世の中の多くの方が住まいを取得しています。そして多くの人はこのような事に思いを巡らすこともないでしょう。なぜなら、ほとんどがまじめな業者で、まじめに法律を守って仕事をしているからです。
でも、時々いい加減な業者や自分勝手な業者、あるいは無責任な営業マンも横行しているのが不動産業界、住宅業界です。
「契約自由の原則」は経済社会、現代社会の大原則(概念)となっています。
私たちは「契約自由の原則」の上に立って自由な契約や取引が出来ると同時に、その結果責任は全て自分がかぶらなければならないのだ・・・と言うことを肝に銘じておく必要があるでしょう。
■補足
このように書いていくと契約約款を吟味しなければダメだ、と誤解されやすいですが、決してそういうことを言っているのではありません。
住宅の契約トラブルで最も多いのは「仕様が曖昧なままに契約して、後での追加変更で、費用が相手の言いなりだった」というケースです。たとえば、単にシステムキッチンと書かれているだけでは、その後で変更しても何を基準に費用の増減がされているのか追求のしようがありません。最初の仕様が曖昧であれば、最初にチラッと見せてもらったものよりもグレードの下げた商品カタログの「この中から選んでください」といわれても文句の言いようがありません。また、工期が明確でなければ、ずるずる工期がのびても遅延金を請求する根拠がありません。

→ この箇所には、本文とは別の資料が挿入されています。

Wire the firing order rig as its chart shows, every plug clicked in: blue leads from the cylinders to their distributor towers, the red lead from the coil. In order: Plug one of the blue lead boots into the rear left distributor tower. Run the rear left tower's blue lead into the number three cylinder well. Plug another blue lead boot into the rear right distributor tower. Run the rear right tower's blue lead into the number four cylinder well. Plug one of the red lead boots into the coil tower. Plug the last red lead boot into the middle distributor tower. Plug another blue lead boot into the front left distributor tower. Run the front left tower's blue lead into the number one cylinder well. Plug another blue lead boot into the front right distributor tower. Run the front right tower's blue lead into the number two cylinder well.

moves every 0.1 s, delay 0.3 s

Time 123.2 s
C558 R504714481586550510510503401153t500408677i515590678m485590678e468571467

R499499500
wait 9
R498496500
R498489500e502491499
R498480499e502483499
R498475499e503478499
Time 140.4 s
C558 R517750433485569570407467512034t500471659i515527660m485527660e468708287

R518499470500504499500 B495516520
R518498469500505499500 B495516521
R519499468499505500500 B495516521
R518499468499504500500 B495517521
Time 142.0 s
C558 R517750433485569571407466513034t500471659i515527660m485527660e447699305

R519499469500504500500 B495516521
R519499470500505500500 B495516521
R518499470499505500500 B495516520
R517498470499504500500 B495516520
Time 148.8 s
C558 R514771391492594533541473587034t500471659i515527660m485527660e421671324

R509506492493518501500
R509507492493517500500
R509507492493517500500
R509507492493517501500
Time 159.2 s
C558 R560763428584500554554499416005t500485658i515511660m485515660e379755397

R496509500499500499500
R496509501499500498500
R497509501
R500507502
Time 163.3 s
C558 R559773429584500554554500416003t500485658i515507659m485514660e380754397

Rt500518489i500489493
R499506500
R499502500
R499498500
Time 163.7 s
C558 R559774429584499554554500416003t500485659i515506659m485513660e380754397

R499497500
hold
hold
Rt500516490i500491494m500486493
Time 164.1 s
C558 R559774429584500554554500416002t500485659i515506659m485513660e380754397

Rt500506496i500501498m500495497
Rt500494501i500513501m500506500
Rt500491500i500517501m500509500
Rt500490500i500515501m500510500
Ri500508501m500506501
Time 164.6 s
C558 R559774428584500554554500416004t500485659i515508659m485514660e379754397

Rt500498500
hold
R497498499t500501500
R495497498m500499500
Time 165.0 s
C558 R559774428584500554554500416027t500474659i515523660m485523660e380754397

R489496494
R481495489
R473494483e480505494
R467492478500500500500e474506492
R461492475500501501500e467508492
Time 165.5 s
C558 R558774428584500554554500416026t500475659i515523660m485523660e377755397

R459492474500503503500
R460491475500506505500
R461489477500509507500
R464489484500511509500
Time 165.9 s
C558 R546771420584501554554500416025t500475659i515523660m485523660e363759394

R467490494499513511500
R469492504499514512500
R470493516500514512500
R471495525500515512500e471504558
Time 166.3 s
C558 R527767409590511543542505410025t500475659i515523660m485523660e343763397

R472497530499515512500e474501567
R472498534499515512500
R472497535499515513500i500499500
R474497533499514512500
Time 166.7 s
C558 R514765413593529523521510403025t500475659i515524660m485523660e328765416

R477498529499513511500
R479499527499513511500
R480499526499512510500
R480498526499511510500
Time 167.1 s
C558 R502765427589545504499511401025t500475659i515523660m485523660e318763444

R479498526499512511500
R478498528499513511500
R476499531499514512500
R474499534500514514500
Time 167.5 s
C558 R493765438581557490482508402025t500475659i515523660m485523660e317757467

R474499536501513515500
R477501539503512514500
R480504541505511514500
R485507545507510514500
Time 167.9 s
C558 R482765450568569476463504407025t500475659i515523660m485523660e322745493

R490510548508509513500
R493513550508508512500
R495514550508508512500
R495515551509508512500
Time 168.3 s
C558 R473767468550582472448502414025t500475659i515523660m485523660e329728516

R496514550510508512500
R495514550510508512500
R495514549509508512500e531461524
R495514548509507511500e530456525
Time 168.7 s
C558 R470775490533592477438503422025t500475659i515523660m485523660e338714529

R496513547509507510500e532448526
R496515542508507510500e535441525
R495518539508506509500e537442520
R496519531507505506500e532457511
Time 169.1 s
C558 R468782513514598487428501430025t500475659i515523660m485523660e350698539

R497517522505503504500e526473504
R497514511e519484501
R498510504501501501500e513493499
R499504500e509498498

つまり、約款という事務的な決めごとではなく、曖昧な仕様(内外装の仕上げや住宅設備のグレードや中身)のまま契約することや、相手を盲目的に信用して過分な支払を続け、トラブルが起こっても言いたいことが言えない支払条件を飲んで契約してしまうといった、自分が不利な立場に追いやることを意識もせずに契約してしまうことが最大の原因なのです。
私が曖昧な仕様で契約をしようとする方に言う言葉があります。
「あなたは自動車を買うときに、250万円という金額だけで契約するのですか?」
「エンジンの排気量も知らず、シートがレザーシートかファブリックシートかも知らず、キーレスエントリーが付いているのかどうかといった細かなオプションを全く見ずに、ただ、この大きさとこの金額というだけで今まで契約していたのですか?」と。
そしてこれを問いかけられた全ての人は「いいえ。そんな契約はしませんでした。細かなオプションまでチェックして契約しました。」と返事をされます。
自動車は、買い手商品選びやすいように、比較検討がしやすいように、売り手側によって詳細な仕様(バンフレット)が用意されています。でも、住宅はそういう仕様を一生懸命説明しようとしている良心的な業者と、売れればいい、契約できればいいと考えるだけの、おざなりのパンフレットしか用意していない質の悪い業者も一杯いる世界なのです。
不動産業界や、住宅業界は始めてだから勝手が分からない、という逃げ口上を言う方もいます。でも、今までの説明を全て読めば、相手の良いように躍らされているだけだったのが分かるはずです。
あなたが通ってきた世界のほとんどは、売り手が商品の内容を十分に説明していた世界。でも不動産業界、住宅業界は少し違います。その違いを知ることが、「契約自由の原則」を理解することになるのです。
そして私たちを取り巻くほとんどの法律は、「私権を侵さない。契約の自由を侵さない」という大前提で作られているからこそ、契約のもたらす結果について法律が私たちを守ってくれる訳ではないのです。